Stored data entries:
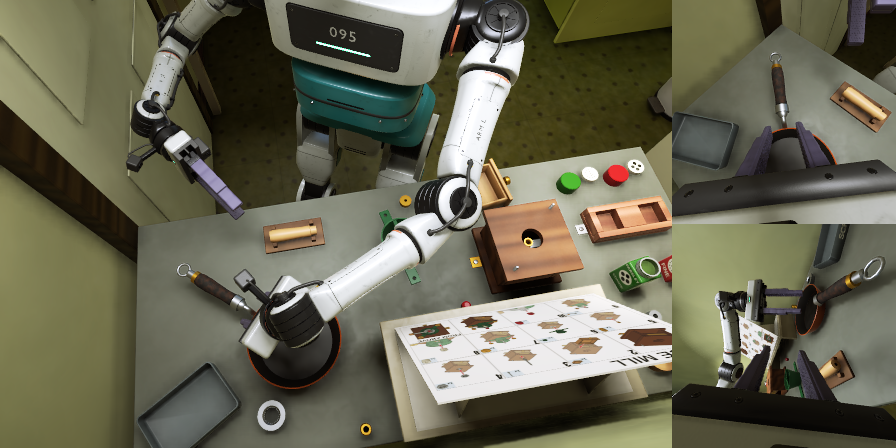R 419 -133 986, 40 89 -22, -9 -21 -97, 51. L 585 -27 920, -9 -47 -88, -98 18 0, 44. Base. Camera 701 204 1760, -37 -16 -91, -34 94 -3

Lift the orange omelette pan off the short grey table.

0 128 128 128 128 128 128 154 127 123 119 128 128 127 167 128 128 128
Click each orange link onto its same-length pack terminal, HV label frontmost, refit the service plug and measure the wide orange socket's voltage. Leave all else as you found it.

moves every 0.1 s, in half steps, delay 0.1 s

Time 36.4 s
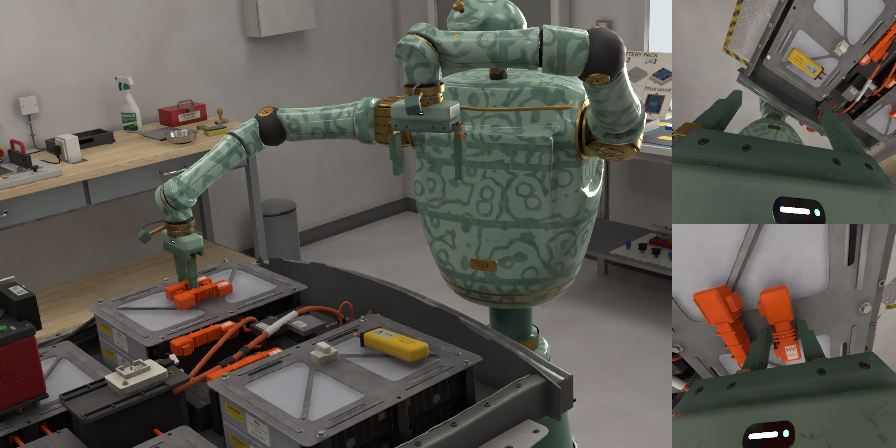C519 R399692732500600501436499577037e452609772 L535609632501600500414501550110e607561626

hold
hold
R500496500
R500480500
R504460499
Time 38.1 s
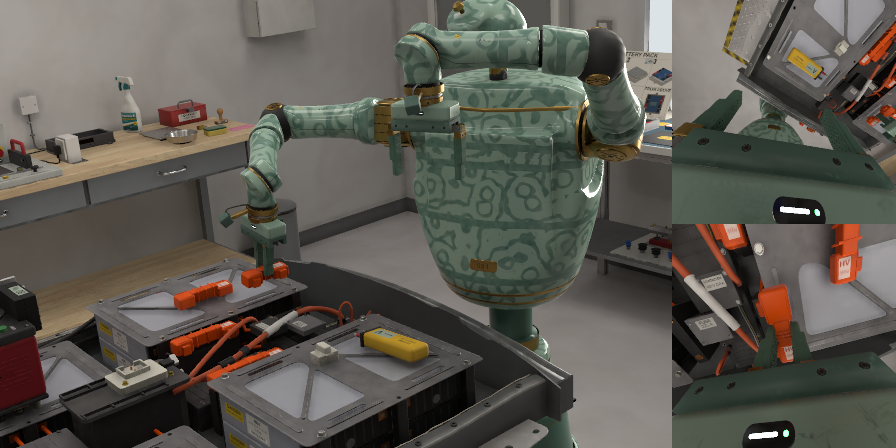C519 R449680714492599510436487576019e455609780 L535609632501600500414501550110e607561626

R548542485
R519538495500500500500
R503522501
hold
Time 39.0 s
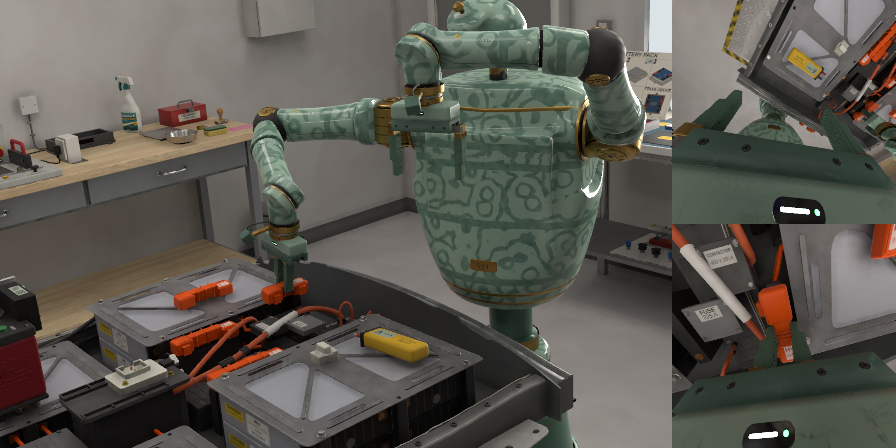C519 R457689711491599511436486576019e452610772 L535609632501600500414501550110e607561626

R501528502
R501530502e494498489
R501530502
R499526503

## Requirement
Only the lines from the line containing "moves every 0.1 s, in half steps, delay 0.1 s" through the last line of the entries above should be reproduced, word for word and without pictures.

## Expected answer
moves every 0.1 s, in half steps, delay 0.1 s

Time 36.4 s
C519 R399692732500600501436499577037e452609772 L535609632501600500414501550110e607561626

hold
hold
R500496500
R500480500
R504460499
Time 38.1 s
C519 R449680714492599510436487576019e455609780 L535609632501600500414501550110e607561626

R548542485
R519538495500500500500
R503522501
hold
Time 39.0 s
C519 R457689711491599511436486576019e452610772 L535609632501600500414501550110e607561626

R501528502
R501530502e494498489
R501530502
R499526503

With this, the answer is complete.